The Danske G10 Medium-term Valuation (MEVA) model continues to suggest that the USD is overvalued vs other G10 currencies.
Thus, if political woes and rate divergence fade in 2019, the USD is at risk.
Valuation corrections could notably be due in EUR/USD (higher) and GBP/USD (higher) whereas EUR/SEK may be sticky around 10, according to MEVA.
Since our August update, see FX Strategy: MEVA 1justifying weaker dollar policy , 23 August 2018, only relatively minor changes to fundamental estimates of the Danske G10 MEdium-Term VAluation (MEVA) model have occurred, see full table below and charts overleaf. Overall, the picture remains one of an overvalued USD.
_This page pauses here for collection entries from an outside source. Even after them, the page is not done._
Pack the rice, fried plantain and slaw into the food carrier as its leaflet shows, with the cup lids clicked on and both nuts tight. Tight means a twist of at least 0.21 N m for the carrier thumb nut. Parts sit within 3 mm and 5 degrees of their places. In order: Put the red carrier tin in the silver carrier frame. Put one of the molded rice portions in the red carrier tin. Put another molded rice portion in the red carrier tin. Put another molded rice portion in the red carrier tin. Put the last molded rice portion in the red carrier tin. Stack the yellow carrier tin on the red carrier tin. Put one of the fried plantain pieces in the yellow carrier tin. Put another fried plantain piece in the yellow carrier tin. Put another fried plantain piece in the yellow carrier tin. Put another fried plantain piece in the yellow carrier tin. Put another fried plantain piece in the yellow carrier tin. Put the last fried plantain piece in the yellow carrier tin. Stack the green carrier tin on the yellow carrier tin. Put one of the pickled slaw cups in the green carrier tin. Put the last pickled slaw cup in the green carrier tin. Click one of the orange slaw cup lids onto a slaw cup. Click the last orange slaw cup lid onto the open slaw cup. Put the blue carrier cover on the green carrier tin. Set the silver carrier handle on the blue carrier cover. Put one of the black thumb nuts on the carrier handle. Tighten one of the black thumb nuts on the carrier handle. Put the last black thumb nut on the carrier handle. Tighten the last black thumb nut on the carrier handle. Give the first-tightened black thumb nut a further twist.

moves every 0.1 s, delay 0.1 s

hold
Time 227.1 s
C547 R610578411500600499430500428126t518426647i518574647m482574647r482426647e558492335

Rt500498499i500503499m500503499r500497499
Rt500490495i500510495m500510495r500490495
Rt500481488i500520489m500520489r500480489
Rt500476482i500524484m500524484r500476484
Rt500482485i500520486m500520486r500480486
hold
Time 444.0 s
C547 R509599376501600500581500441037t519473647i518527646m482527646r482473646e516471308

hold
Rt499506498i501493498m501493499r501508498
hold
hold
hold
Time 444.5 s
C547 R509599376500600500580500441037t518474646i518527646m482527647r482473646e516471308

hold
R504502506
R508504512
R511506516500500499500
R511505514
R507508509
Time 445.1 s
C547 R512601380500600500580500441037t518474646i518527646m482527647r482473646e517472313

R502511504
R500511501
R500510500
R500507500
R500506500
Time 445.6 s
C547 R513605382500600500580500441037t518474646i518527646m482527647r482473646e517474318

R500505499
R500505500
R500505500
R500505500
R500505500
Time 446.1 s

MEVA still points to upside potential in EUR/USD with the estimate now at 1.30 (previously 1.31). Following the recent move lower in spot, this leaves a marked valuation gap. This is due to both the productivity-differential and the terms-of-trade component moving in favour of the eurozone vs US in recent years while Fed-ECB divergence has dragged the spot lower. As key triggers for a fundamental correction to be initiated we see either the ECB closing in on the first rate hike and/or the Fed going on hold .
The largest correction potential remains in GBP with MEVA having GBP/USD at 1.71 and EUR/GBP at 0.75. Model factors - notably terms of trade - have weighed somewhat on GBP lately. This implies that our so-called 'Brexit correction' (assuming a crude 10% deterioration in terms of trade as a result of Brexit) leaves our adjusted EUR/GBP estimate at 0.82 (previously 0.83). A GBP risk premium due to the risk of a no-deal Brexit is a key culprit in keeping sterling undervalued at present. But, the 'Brexit correction' also illustrates that Brexit will in itself shift GBP valuation lower and thus limit appreciation.
In the Scandi sphere, the MEVA estimates hint at limited correction potential in both NOK and SEK. While we favour PPP estimates to assess EUR/NOK valuation (suggests the cross is overvalued), MEVA continues to provide crucial hints as to why EUR/SEK could be sticky around - and possibly above - 10 for longer, despite the widely accepted notion that SEK is very overvalued (derived from PPP models). MEVA 'explains' a high EUR/SEK by a combination of productivity differentials and terms of trade favouring EUR.